Where this came from

This is not original. It is borrowed from aerospace flight test, from nuclear submarine reactor operations, from the Toyota production system. The phrase "if the system can fail the same way twice, it has not learned" is mine, but the structure is older than I am. What is unusual is applying it inside a software company that ships to defense customers, where the failure cost is high and the temptation to ship a hot-fix and move on is extreme.

We refuse the temptation. The loop is the product behind the product.
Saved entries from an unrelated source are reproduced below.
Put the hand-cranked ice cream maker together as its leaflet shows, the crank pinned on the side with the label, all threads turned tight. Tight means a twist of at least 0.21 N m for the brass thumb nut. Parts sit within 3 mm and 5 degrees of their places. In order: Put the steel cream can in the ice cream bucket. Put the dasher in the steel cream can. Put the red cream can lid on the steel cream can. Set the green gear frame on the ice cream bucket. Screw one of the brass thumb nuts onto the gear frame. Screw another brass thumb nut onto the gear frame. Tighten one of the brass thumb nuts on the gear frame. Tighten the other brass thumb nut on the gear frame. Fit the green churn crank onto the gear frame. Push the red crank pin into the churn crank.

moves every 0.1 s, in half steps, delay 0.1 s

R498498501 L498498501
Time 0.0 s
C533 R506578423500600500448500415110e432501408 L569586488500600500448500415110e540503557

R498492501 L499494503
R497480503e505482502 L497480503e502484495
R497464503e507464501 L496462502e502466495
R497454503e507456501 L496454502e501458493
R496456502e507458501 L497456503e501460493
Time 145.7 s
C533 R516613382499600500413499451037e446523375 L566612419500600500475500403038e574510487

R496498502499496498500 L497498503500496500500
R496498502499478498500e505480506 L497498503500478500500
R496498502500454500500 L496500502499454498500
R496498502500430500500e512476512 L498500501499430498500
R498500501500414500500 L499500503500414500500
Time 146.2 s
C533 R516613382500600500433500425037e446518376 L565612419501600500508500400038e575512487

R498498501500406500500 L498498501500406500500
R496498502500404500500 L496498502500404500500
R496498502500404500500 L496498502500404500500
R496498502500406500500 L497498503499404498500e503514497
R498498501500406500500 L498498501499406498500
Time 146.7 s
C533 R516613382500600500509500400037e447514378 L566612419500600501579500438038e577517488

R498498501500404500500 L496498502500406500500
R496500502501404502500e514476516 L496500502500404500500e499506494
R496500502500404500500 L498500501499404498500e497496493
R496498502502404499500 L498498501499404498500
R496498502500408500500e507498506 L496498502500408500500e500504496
How to start using this in your own team

You do not need our entire failure-log schema. Start with three things:

  1. Every incident gets a negative test. Not a regression test that asserts the fix. A test that constructs the failing input and asserts the patch catches it. Different framing, much sharper signal.
  2. Every incident asks the class-of-failure question. "Where else in the codebase could this same bug shape exist?" Answer the question even if the scan returns zero. Document the zero.
  3. Every quarter, delete a rule that is no longer load-bearing. If you cannot find one, your loop is not deleting things, which means it is also not learning.

One more thing

The loop applies to language too. Every customer-facing claim Hardseal makes is filtered by the same discipline. We ran a claim-language audit across 21 customer-facing artifacts when we wrote the first version of this doctrine. Zero forbidden positive claims. 20 of 21 carried explicit "does NOT certify" disclaimers. The audit was the deterministic check. The pre-commit hook that scans every commit for the same banned phrases is the product primitive. The whole rotation, applied to language instead of code.

Same loop. Same law. Same compounding.

// THE PRACTICE The next time something breaks in your system: patch it, then write the negative test, then ask the class-of-failure question, then look for one stale rule to delete. That is one rotation. Do twelve of those, in a row, with no exceptions. The codebase that comes out the other side will be unrecognizable.